Chi è il più grande stakanovista in campo musicale degli ultimi dieci anni? Sicuramente rispondereste tutti Ty Segall. In realtà esiste un altro personaggio che non è da meno di Ty e che corrisponde al nome di Tim Presley. Infatti oltre al moniker principale di White Fence, fa parte del duo Drinks con Cate Le Bon, oltre alle produzioni che lo vedono impegnato con l’amico Segall e senza considerare tutti quei gruppi che lo videro protagonista prima di iniziare una propria carriera solista (Model American, Nerve Agents, Darker My Love e The Fall).
Ha quasi sempre vissuto a Los Angeles città tentatrice che lo ha sicuramente influenzato a livello compositivo, ma ora si è trasferito a San Francisco capace pure lei di dare vita ad influenze musicali.
Non si sente più il rumoroso pop psichedelico tipico dei White Fence, ma una vena più introspettiva e malata che da origine a brani sbilenchi ed irrequieti.

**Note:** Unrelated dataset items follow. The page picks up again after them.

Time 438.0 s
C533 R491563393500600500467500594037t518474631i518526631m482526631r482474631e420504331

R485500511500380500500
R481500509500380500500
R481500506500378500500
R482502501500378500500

Tutti i pezzi sono stati scritti a Staveley, una cittadina rurale inglese, e composti per la maggior parte al piano. Le registrazioni sono state portate a termine a San Francisco ed il risultato è un indie-rock che è però eterogeneo, non c’è un brano simile all’altro.
La canzone omonima potrebbe essere stata scritta da eccentrici quali Syd Barrett oppure Skip Spence. Ha un andamento drogato ed è fatta di sole tastiere, quasi giocattolo.

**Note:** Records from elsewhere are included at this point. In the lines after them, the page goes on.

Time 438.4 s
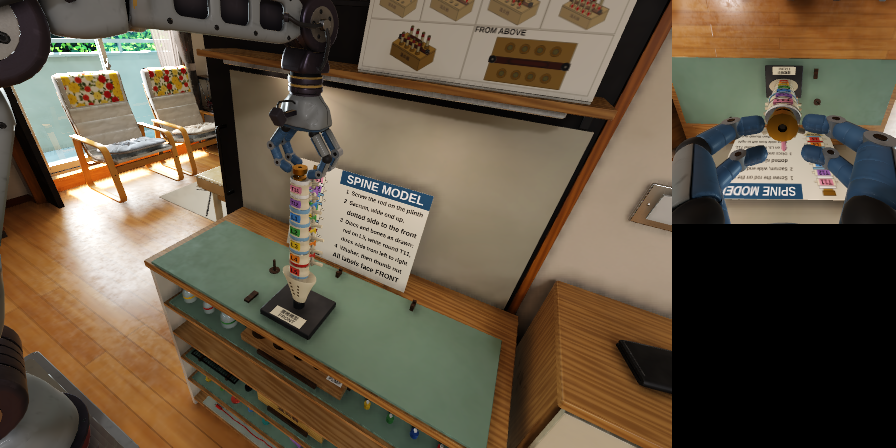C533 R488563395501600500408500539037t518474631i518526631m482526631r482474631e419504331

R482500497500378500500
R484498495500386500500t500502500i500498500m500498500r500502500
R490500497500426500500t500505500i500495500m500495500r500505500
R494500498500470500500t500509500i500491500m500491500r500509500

Quando tocca a “Phone” il punto di riferimento è sempre Barrett , gli arrangiamenti sono appena più ricchi, infatti oltre alle tastiere c’è una batteria, una chitarra che profuma di psichedelia e field recordings per sporcare appena il tutto.
“Lorelei” richiama il Dunedin pop neozelandese (Tall Dwarf, Chills, Clean) e suona tutto sfasato e fuori registro.

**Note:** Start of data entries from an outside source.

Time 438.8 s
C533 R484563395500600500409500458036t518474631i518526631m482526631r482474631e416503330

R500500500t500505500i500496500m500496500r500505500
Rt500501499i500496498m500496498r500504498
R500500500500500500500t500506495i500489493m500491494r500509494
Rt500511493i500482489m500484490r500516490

“I love you” è quanto di meglio ci abbia mai fatto sentire Daniel Johnston, quindi massimo livello di stonatura ed altrettanto di sentimento.
In definitiva un disco di completezza sonora che definirei un misto tra arte psichedelica e low-fi ad alto livello. Non ci può essere un modo migliore per iniziare l’anno nuovo!!!